M. Marcel Deneux, sénateur, rapporteur, a confirmé que le Groupe intergouvernemental d'experts sur l'évolution du climat, le GIEC (ou IPCC, en anglais) qui mène des travaux sur ce thème depuis 1988, venait de remettre à l'automne 2001 son troisième rapport et avait maintenant désigné sans ambiguïté l'homme comme responsable de l'intensification de l'effet de serre.
Il a ajouté que ce réchauffement, d'origine anthropique, s'inscrivait dans un cycle général de refroidissement qui devrait culminer dans 70 000 ans.
A une question de M. Serge Poignant, député, sur l'impact de l'élévation du niveau de la mer sur les côtes françaises (trait de côte, érosion des falaises...), notamment à la suite de publications de cartes dans divers organes de presse, le rapporteur a précisé que nombre des cartes publiées indiquaient des rythmes et des niveaux d'élévation de la mer peu vraisemblables et, généralement, très exagérés. En effet, les experts du GIEC évoquent, au cours du XXIe siècle, une hausse oscillant entre 45 à 95 cm en moyenne et non plusieurs mètres.
Dans une seconde réponse à M. Serge Poignant, sur les dérèglements climatiques entraînant les cyclones, le rapporteur a précisé que le réchauffement climatique était susceptible de modifier les rythmes des pluies, leur abondance et leur localisation. De plus, sans pouvoir établir de lien direct entre réchauffement et multiplication des phénomènes extrêmes, il a estimé qu'il serait avisé de prévoir des mesures de protection civile nouvelles face aux événements extrêmes.
M. Henri Revol, sénateur, premier vice-président, a rappelé que bien des phénomènes climatiques extrêmes étaient qualifiés de « jamais vu », de « sans précédent », souvent parce qu'ils excédaient la capacité de mémorisation d'une génération et, que, même un événement marquant survenu il y a quatre-vingt-dix ans, pouvait être oublié, comme les deux tempêtes de décembre 1999 l'ont montré en maintes régions.

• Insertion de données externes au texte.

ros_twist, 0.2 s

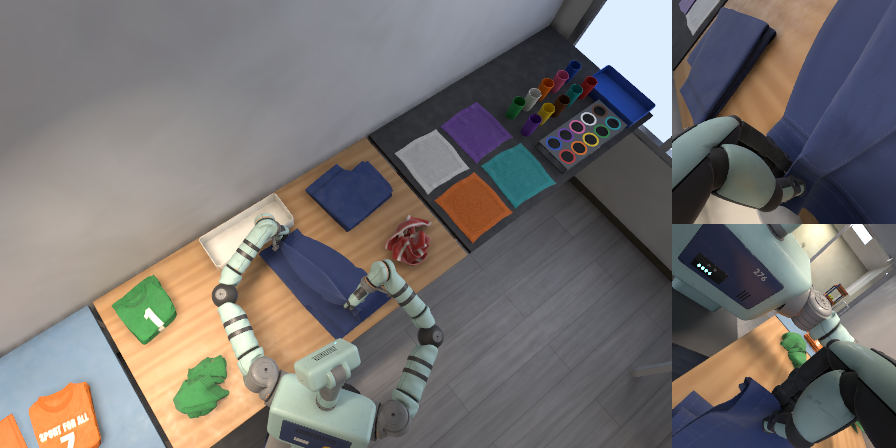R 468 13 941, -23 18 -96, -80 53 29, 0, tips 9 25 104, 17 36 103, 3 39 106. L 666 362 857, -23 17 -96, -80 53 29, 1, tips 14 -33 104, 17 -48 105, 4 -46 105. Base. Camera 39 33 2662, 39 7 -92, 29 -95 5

M. Marcel Deneux, sénateur, rapporteur, a rappelé que le climat de la terre était variable, par définition, mais que les inquiétudes actuelles portaient sur la rapidité du rythme de l'évolution en cours causée par les agissements de l'homme, la portée planétaire du problème incitant à créer une Agence mondiale de l'Environnement.
Après avoir félicité le rapporteur pour la grande qualité de son étude, M. Gérard Miquel, sénateur, a tenu à rappeler l'atout que le nucléaire représente pour la France et, par ailleurs, les difficultés qui ne manqueraient pas de survenir pour installer des éoliennes en grand nombre.
Le rapporteur a précisé à ce sujet que même un programme ambitieux en faveur des énergies renouvelables ne permettait pas de fournir plus de 15 % des besoins en énergie du pays.
M. Serge Poignant, député, et M. Henri Revol, sénateur, premier vice-président, ont joint leurs félicitations à celles exprimées par leur collègue, et M. Henri Revol a rappelé à quel point ce rapport était attendu en espérant que le nouveau mode de diffusion choisi, le Cd-rom, permette de toucher un public aussi large que possible, objectif auquel il attachait le plus grand prix.
Les recommandations du rapport ont alors été adoptées à l'unanimité des membres présents.